We caught up with Allen, who’s lived in L.A. for nearly 40 years, to learn about how she’d spend her perfect Sunday in the city. Much like when she was a child growing up in Houston, Sundays are centered around family and spending time with her four grandchildren who “own” her weekends, she said. On the call sheet is getting breakfast in Santa Monica, hosting a free dance class and catching a movie at Westfield Century City.

This interview has been lightly edited for length and clarity.
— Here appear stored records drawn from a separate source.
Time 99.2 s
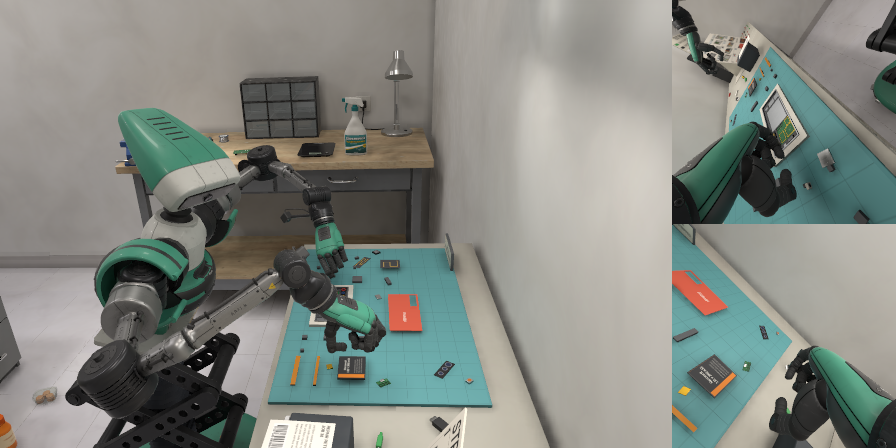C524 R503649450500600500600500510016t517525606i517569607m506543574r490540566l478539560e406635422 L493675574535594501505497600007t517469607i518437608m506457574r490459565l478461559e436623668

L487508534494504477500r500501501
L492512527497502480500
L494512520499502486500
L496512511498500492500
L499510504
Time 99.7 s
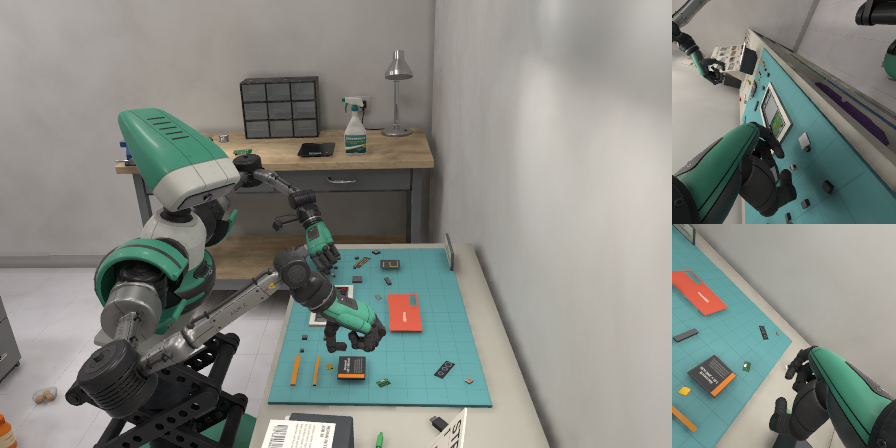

7 a.m.: Wake up the grandbabies

On a typical Sunday, I would wake up at 7 a.m. My [eldest] grandchildren spend the night with us every Saturday. I have four grandkids who are 6, 4, and two who are 6 months old. The little ones are just now getting to where their parents might let us keep them overnight. My room has turned into a nursery.

First, we deal with our dog CoCo. We have a beautiful black German shepherd who is amazing. She’s such a good family dog and incredible guard dog. She just glistens, just pure black, and she’s wonderful with the kids. So we have to let her out and she wants to play. Then we get ready to go to breakfast.
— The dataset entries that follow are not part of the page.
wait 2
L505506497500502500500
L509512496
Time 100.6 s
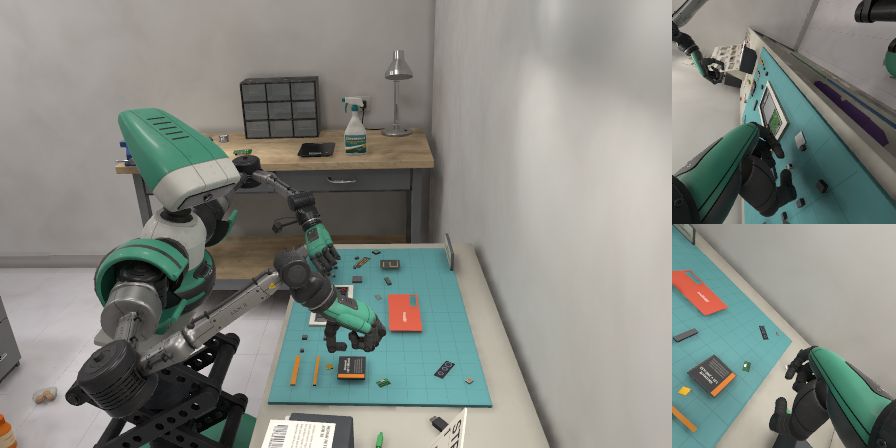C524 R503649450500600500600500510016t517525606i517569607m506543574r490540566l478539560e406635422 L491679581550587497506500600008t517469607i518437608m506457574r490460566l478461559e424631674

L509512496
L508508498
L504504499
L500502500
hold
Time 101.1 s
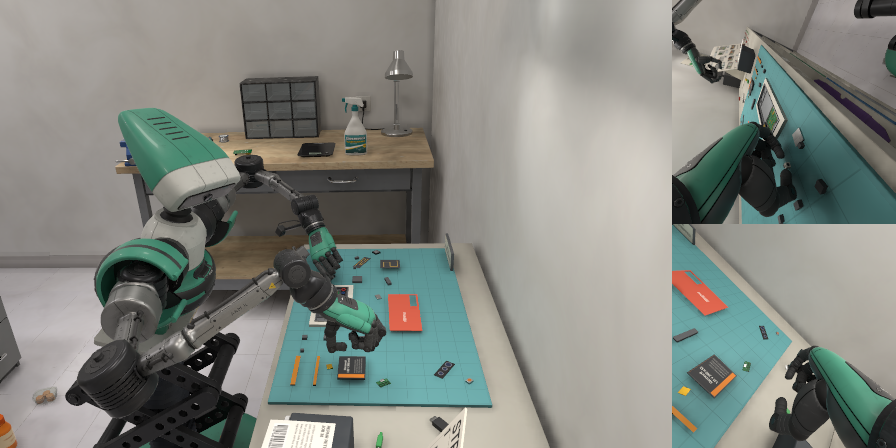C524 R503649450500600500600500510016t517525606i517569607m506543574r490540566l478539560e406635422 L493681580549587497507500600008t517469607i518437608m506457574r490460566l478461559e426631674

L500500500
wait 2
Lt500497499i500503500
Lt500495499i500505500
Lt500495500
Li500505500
9 a.m..: Time for breakfast

We always go out somewhere for breakfast. We either go to a nearby hotel or we go to Marmalade in Santa Monica. They have very fresh croissants, little biscuits with currants and scones. They also have really good omelets and turkey bacon. Then the neighborhood people are there, so we see people that we’ve met and have gotten to know over the years. There’s one man in particular who is always reading books and we can always get a new idea of a book to read.

11 a.m.: Host a free dance class

Then we’d come back and on any given Sunday, I might be on my way to Dancing in the Light: Healing with the Arts, where I’ve been doing these dance classes for all the people who have been impacted by the fires. We’ve been doing this for months and it’s been amazing. We’ve had tremendous support from Wallis Annenberg, United Way, Shonda Rhimes, Berry Gordy, just so many individuals who have supported. We do classes all over, which start at 11 a.m. But if we’re not doing the Dancing in the Light event, sometimes we like to go to the California Science Center, which the kids love. It’s great because there’s so much going on there now.

2:30 p.m.: Tennis time

I’ll head back home to catch the kids having their tennis lesson. They are starting to play at this young age and it’s so cute.
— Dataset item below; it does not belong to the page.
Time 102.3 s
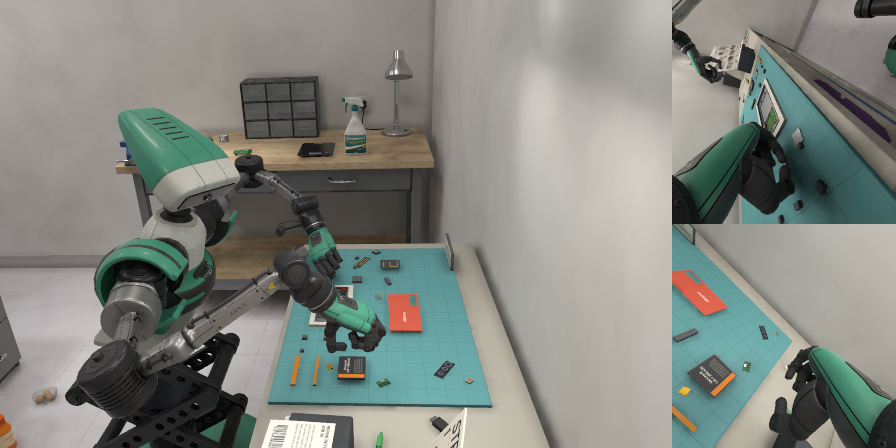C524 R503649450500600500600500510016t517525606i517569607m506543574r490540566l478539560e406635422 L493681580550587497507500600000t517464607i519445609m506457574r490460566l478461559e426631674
5 p.m.: Early dinner and a movie

We’d either start preparing family dinner because I have a son who has his 6-month-old and my daughter, Vivian, who has her three kids. Or we’d go out to dinner. We love to go to Ivy at the Shore because it’s very family-friendly and they have a lot of options. We also like going to Chinois. It’s a Wolfgang Puck spot. We’d have an early dinner around 5 p.m. If we don’t go out to eat, we might go to the movies. We love going to the movies. We’re really close to AMC Santa Monica, but sometimes we’ll go to [Westfield] Century City because they have a fantastic food court and the kids like to go up there and pick what they want to eat.

7:30 p.m.: Quality time with MaTurk

We’d come back home and spend time with my mom, who we call MaTurk. She’s 101 years old. We’d play her favorite music because she was a concert pianist. I did a beautiful piece for her at the Kennedy Center this year based on her book, “Hawk,” which we republished. It’s on sale now. But Gershwin’s “Rhapsody in Blue” is her favorite. She played it for me when I was 4 years old, going to sleep on her lap. And my granddaughters are the cutest things with MaTurk. They like to pretend they are the caregivers and they want to brush her hair. They want to massage her legs. It’s a sweet thing.

8:30 p.m.: Catch up on our favorite shows

After that, it’s time to say goodbye to the grandkids. Then my husband and I will nestle in. We’re always reading books and watching various series. We’ve been watching Shonda Rhimes’ “The Residence” lately. We love it! And he also is addicted to “Power Book.” If I could pick, I’d be in bed by 9:30 p.m.